No doubt, in the present case also the incident was said to have happened on 19.05.2006 and by this time eighteen (18) years have already been lapsed, but there was a loss of one human life. 25. Having regard to the above discussion and in view of the above pronouncements of the Hon’ble Supreme Court, this Court is of the considered opinion that the conviction is upheld, however, to meet the ends of justice, the sentence of imprisonment is reduced to three (03) months from six (06) months for the offence under Section 304-A of IPC. 26. In the result, the Criminal Revision Case is allowed in part, modifying the sentence of imprisonment imposed against the petitioner/accused to that of three (03) months simple imprisonment instead of six (06) months for the offence under Section 304-A IPC. The rest of the judgment dated 26.02.2010 in C.C.No.178 of 2008 on the file of the Court of learned II Additional Judicial Magistrate of First Class, Eluru, shall stands confirmed.
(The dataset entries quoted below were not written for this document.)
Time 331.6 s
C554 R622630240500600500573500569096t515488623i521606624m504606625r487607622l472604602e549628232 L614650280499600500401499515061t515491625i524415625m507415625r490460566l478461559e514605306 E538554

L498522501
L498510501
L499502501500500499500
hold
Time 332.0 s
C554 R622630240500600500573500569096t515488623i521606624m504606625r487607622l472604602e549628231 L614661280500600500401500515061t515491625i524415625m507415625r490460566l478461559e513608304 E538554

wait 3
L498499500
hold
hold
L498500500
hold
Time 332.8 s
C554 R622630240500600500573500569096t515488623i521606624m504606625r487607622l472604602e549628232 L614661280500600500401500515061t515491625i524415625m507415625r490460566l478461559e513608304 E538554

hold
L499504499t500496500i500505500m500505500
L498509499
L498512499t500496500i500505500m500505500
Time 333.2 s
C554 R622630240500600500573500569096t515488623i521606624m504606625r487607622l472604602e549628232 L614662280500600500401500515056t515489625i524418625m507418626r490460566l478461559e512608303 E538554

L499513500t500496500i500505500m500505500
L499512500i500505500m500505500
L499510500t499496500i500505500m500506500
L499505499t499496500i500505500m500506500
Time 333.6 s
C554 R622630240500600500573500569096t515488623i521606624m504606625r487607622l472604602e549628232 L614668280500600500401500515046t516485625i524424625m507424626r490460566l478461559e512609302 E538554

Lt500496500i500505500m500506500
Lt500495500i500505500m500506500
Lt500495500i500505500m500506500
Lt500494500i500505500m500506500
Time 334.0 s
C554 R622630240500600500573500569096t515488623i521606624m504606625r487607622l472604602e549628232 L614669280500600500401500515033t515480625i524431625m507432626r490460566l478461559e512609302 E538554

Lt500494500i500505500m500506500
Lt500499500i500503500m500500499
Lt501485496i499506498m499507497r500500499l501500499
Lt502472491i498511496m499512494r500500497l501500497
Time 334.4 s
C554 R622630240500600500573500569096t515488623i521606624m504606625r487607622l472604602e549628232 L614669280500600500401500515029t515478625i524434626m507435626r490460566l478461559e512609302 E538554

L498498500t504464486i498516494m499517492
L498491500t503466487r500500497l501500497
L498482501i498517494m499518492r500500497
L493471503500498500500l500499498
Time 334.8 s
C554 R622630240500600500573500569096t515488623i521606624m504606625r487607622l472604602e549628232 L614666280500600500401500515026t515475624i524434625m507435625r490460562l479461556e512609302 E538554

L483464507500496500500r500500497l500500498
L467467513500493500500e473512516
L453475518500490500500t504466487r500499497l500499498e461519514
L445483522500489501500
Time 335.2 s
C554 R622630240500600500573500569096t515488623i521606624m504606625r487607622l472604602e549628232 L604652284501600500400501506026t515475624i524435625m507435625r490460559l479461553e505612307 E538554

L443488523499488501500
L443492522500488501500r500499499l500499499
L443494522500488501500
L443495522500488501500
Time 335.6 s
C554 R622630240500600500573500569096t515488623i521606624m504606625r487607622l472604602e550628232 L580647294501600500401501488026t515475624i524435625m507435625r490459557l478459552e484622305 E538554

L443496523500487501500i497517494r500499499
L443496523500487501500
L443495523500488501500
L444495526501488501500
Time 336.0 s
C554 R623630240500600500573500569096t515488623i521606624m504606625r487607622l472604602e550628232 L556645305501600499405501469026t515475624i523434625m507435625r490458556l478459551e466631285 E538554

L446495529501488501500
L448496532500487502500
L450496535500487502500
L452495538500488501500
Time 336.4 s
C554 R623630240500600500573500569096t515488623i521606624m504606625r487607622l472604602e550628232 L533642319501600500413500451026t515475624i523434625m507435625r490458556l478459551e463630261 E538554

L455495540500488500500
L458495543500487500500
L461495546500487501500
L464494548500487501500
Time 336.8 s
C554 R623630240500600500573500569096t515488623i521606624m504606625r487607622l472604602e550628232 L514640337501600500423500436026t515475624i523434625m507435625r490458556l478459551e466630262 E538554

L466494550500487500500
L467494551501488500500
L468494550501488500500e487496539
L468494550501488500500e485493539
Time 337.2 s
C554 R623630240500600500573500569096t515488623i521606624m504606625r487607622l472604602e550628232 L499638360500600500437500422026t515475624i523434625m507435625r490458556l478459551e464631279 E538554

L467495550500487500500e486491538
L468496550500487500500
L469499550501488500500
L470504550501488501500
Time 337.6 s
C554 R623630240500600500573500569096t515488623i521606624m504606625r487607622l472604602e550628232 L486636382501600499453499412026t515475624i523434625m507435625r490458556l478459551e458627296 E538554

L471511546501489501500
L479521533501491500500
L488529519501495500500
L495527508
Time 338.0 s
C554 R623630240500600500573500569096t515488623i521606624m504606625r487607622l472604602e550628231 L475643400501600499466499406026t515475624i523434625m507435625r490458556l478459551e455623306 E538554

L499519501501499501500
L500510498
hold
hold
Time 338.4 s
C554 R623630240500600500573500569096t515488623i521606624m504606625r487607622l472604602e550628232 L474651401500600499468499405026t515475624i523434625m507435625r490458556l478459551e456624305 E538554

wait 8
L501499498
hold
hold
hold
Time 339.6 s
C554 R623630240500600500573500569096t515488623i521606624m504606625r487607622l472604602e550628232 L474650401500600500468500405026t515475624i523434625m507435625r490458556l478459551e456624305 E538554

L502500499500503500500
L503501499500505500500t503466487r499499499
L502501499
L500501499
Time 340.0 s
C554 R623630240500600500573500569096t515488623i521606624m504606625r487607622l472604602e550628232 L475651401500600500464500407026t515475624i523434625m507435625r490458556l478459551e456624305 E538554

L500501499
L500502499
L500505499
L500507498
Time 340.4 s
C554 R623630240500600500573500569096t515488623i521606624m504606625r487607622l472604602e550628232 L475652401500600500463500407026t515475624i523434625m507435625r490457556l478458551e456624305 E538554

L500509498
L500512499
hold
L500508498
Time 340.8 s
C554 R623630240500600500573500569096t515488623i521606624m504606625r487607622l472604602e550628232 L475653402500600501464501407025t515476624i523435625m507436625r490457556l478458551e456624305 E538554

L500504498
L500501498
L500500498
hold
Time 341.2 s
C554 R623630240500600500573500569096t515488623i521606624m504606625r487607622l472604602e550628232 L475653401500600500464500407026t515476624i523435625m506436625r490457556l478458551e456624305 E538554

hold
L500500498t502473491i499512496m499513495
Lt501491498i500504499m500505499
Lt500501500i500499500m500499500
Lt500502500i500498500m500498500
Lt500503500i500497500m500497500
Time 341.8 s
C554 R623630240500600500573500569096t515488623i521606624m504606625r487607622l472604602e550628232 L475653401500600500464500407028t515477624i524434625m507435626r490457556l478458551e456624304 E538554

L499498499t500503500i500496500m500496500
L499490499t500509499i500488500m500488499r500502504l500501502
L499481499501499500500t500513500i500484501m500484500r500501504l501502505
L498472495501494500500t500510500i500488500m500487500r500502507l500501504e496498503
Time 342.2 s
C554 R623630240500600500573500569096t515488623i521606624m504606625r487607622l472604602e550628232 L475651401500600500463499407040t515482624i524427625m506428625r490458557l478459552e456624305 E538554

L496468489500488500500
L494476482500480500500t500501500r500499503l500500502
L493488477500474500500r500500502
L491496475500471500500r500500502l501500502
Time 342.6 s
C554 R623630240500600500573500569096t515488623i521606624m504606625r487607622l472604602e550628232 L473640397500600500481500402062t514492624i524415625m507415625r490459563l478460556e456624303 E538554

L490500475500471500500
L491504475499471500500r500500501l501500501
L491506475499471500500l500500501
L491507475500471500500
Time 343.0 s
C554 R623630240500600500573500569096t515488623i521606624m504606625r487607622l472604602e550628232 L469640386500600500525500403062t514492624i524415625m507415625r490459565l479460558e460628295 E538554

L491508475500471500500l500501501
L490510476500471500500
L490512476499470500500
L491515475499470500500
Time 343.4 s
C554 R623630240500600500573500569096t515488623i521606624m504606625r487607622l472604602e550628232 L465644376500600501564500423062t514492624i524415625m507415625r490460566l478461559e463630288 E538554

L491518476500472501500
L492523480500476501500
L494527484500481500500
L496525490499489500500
The period of sentence, if any, already undergone by the petitioner/accused, shall be given set off under Section 428 Cr.P.C. The petitioner/accused is directed to surrender before the Court of II Additional Judicial Magistrate of First Class, Eluru, to serve the remaining sentence, if not, the learned Magistrate concerned shall take steps against the petitioner. 27. Interim orders granted earlier if any, stand vacated. 28. Miscellaneous petitions pending if any shall stand closed.